As former Central Bank Governor and now Emir of Kano, Alhaji Sanusi Lamido, pointed out recently, Nigeria is one country which produces crude oil and at the same time imports petroleum products. It is one country which has a large cotton belt and still imports textiles from China. Nigeria is the world’s number one producer of cassava and yet feels comfortable importing cassava starch from Europe. Nigeria is one country which has a huge tomato belt in Kadawa, Jigawa and Chad Basin and yet it is the world’s largest importer of tomato paste from China and Italy. It is one country that can produce rice but prefers to import it from Thailand and India, most of it from grain reserves that have been in stock for over five years.
It is time for change.
The APC government of General Buhari should do more to encourage agriculture at local government levels. That is where to start. This would mean creating the conducive environment for prospective stakeholders to appreciate the fact that farming is a lucrative career and not something meant for school dropouts.
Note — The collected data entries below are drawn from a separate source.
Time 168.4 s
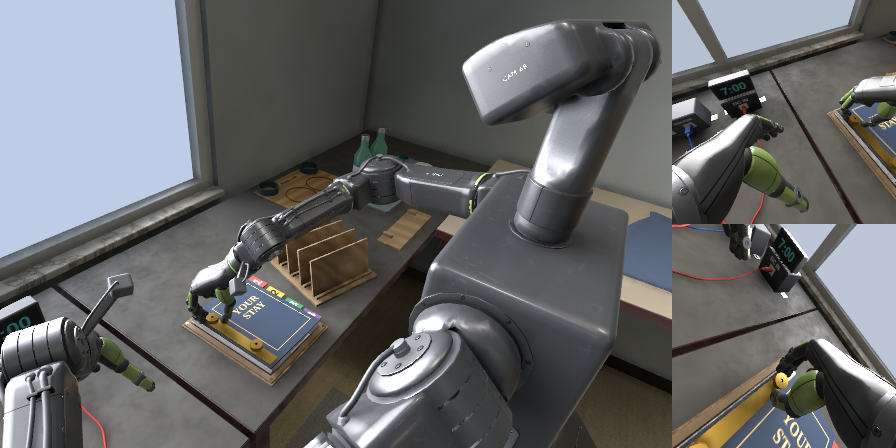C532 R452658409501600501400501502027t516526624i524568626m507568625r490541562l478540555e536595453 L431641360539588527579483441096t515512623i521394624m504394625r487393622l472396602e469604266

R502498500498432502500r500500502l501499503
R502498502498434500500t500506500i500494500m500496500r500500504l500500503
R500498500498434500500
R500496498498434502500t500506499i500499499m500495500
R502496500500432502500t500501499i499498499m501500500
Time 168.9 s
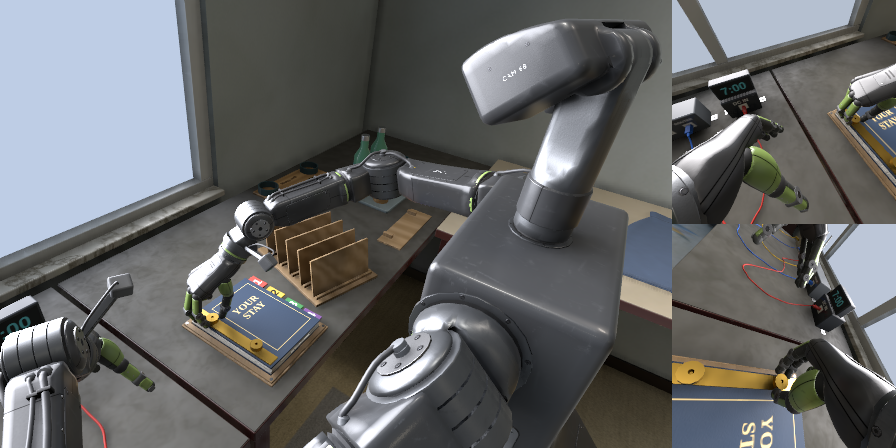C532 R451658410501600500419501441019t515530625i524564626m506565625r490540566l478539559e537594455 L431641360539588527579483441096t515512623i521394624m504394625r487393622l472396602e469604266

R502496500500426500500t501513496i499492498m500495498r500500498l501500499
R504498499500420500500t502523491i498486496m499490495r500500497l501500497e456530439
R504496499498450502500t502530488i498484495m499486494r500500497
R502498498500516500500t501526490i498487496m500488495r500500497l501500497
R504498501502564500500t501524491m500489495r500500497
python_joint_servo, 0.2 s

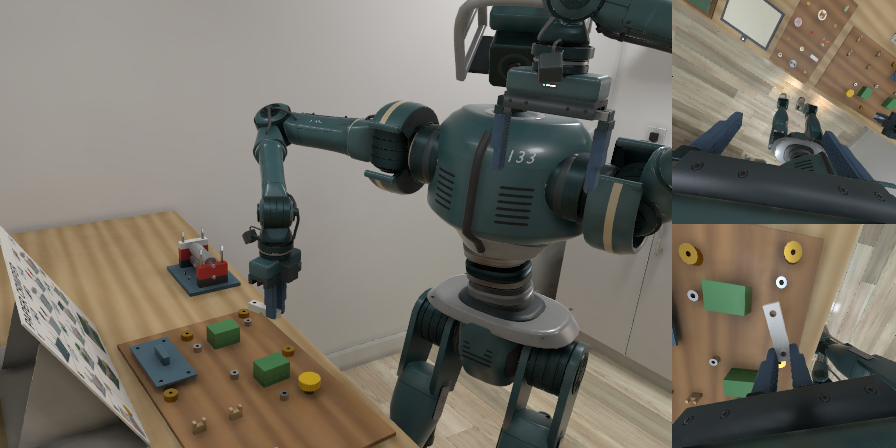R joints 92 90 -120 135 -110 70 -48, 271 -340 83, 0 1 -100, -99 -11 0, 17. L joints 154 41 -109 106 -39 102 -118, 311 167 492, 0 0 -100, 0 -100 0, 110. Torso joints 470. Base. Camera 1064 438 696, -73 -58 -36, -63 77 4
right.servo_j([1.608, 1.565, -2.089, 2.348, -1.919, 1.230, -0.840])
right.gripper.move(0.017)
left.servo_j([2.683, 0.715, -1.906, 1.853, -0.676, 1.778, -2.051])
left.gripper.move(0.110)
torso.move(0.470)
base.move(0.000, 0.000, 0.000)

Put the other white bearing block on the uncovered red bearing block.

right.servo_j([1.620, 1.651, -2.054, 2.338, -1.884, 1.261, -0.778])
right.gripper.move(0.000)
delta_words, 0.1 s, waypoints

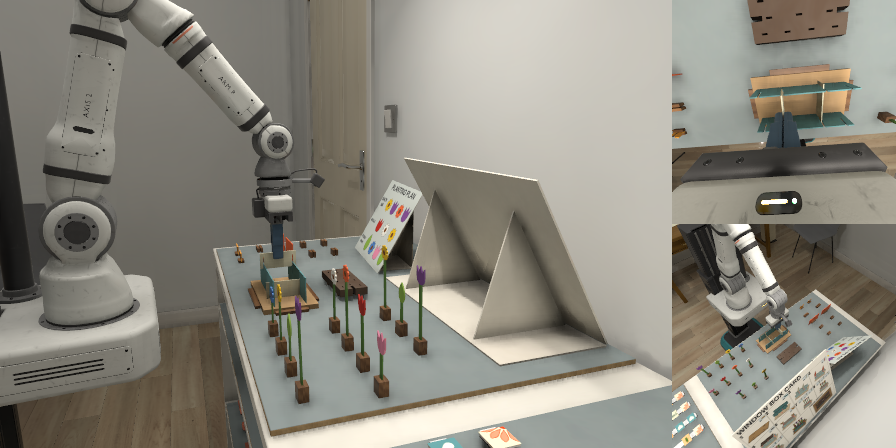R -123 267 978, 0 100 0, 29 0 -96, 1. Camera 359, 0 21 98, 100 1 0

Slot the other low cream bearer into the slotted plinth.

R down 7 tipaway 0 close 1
Like Okonjo-Iweala rightly pointed out last year, the expectation is that oil prices will continue to go down and may actually become a permanent shock. But, Nigeria should be ready to manage it. The country has the capacity, the economic base, the scenario and additional measures to tackle the problem if the price falls even below the current benchmark.
Oil will continue to be important as a source of revenue, but the Nigerian government needs to drive the economy away from where it has 70% of the revenue coming from oil and 30% from other sources. The government has to drive it to where a third of the nation’s revenue comes from oil and two-thirds from the non-oil sector. That should be the vision for the economy and the change that Nigerians now desire.
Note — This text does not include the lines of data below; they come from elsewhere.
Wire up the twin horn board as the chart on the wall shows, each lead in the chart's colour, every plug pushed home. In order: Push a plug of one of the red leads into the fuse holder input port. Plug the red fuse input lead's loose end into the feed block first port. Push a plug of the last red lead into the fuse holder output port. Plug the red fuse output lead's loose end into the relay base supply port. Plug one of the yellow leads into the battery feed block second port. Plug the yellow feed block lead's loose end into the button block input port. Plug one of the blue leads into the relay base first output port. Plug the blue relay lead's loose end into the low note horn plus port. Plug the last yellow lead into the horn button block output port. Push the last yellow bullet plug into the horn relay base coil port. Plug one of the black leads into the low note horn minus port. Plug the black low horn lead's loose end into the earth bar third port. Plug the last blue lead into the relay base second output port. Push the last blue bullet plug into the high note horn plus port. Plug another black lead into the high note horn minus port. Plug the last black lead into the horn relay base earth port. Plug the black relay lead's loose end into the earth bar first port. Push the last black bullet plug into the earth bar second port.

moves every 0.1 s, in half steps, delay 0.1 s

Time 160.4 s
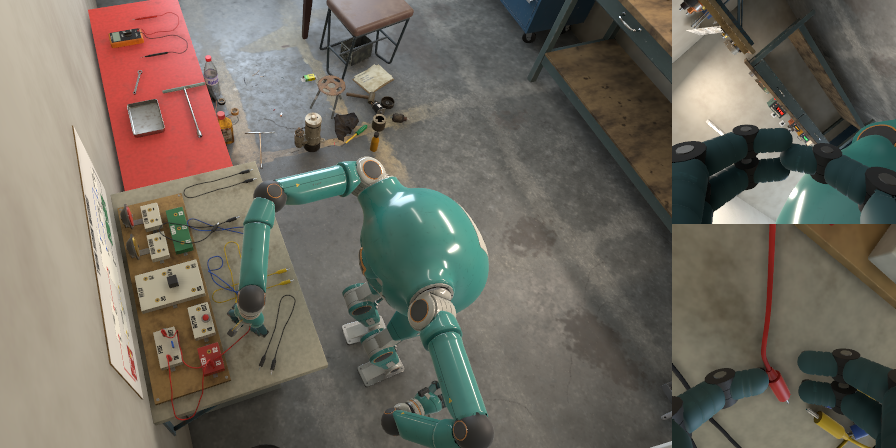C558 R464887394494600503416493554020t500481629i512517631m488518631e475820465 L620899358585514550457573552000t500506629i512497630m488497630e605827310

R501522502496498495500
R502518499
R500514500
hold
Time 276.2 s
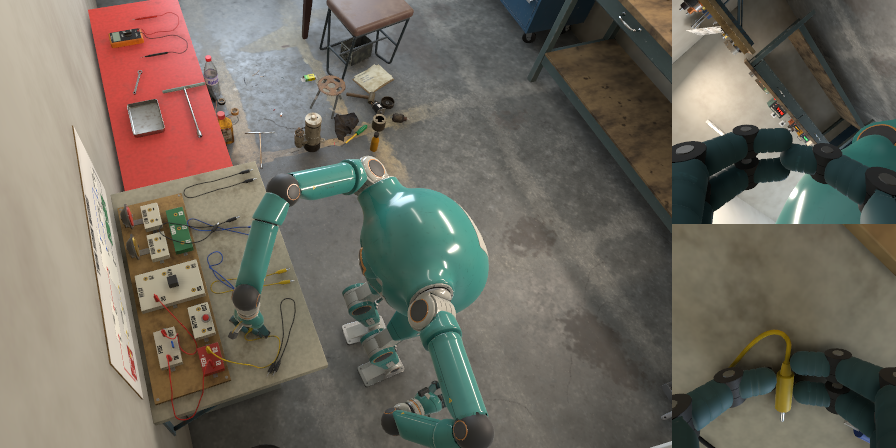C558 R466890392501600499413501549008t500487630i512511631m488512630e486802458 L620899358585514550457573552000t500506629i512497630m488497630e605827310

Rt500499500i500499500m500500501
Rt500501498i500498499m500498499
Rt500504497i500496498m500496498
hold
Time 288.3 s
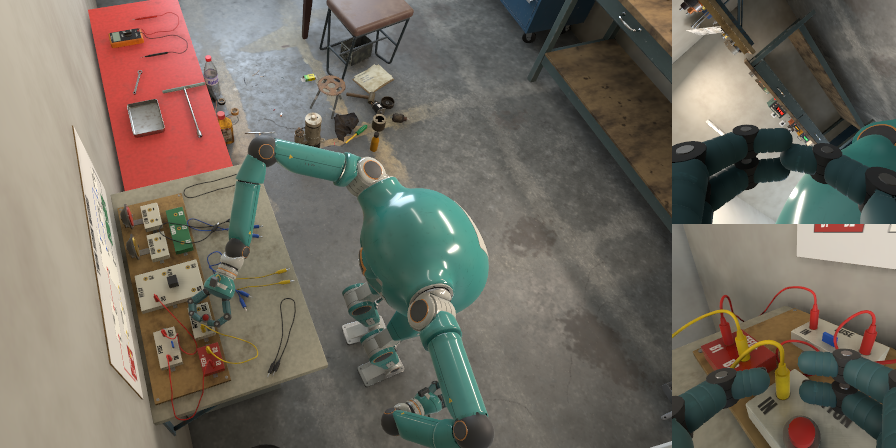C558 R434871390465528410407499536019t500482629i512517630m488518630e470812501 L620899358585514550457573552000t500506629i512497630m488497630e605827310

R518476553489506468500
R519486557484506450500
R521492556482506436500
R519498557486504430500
Who knows: what many now see as the curse of oil rich countries like Nigeria could become the way nature is directing its leaders to put more efforts in developing the non-oil sectors of the economy which have suffered massive neglect in the last half a century. It may be a way nature is revealing to the political leaders the futility of totally depending on oil revenue which has ostensibly denied the poorer families even jobs that they should have ordinarily been entitled to as Nigerian citizens. It may be the way nature is about to bridge the very wide and scary gap between the very rich and very poor Nigerian families. It may look like a curse. But in fact it, for most struggling Nigerian families it could be a blessing in disguise.